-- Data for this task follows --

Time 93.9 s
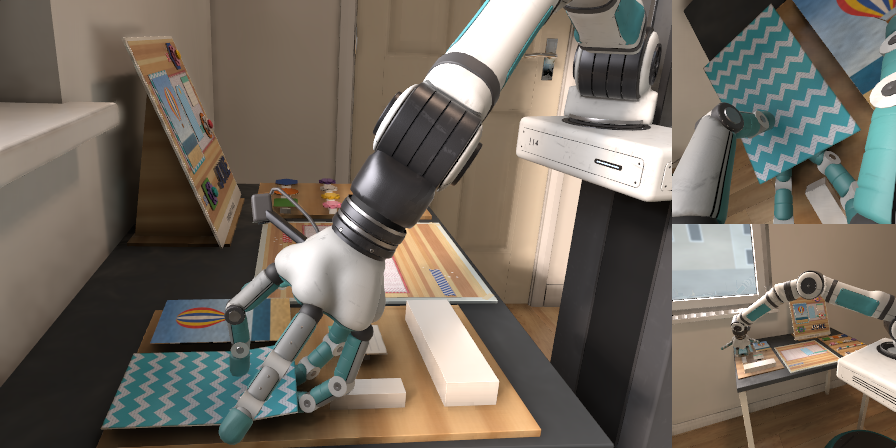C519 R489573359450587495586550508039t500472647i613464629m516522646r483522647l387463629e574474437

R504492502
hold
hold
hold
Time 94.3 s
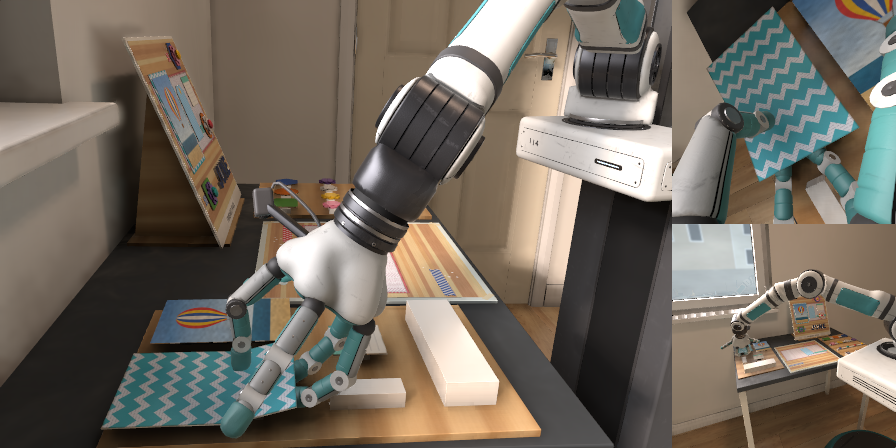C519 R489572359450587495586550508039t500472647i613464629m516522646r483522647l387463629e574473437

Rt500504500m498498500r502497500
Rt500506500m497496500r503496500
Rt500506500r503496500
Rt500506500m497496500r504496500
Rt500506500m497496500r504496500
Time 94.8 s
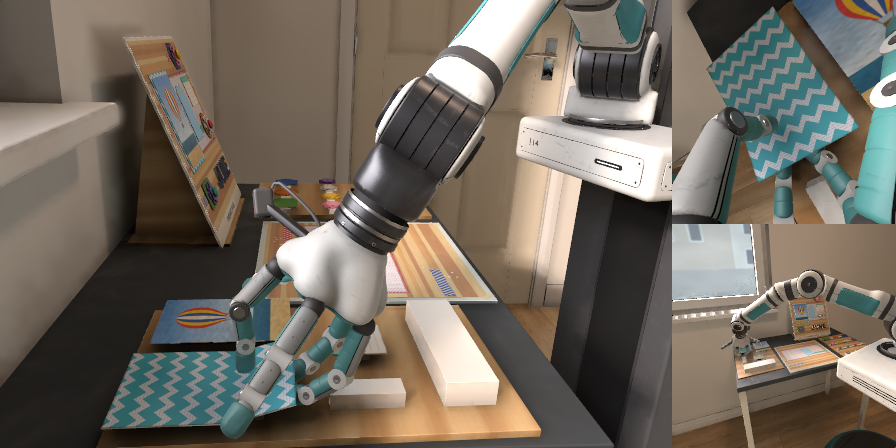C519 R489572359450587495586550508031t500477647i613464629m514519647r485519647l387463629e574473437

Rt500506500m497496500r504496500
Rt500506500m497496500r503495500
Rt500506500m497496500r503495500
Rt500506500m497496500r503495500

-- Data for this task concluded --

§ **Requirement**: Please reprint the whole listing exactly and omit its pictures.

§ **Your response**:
Time 93.9 s
C519 R489573359450587495586550508039t500472647i613464629m516522646r483522647l387463629e574474437

R504492502
hold
hold
hold
Time 94.3 s
C519 R489572359450587495586550508039t500472647i613464629m516522646r483522647l387463629e574473437

Rt500504500m498498500r502497500
Rt500506500m497496500r503496500
Rt500506500r503496500
Rt500506500m497496500r504496500
Rt500506500m497496500r504496500
Time 94.8 s
C519 R489572359450587495586550508031t500477647i613464629m514519647r485519647l387463629e574473437

Rt500506500m497496500r504496500
Rt500506500m497496500r503495500
Rt500506500m497496500r503495500
Rt500506500m497496500r503495500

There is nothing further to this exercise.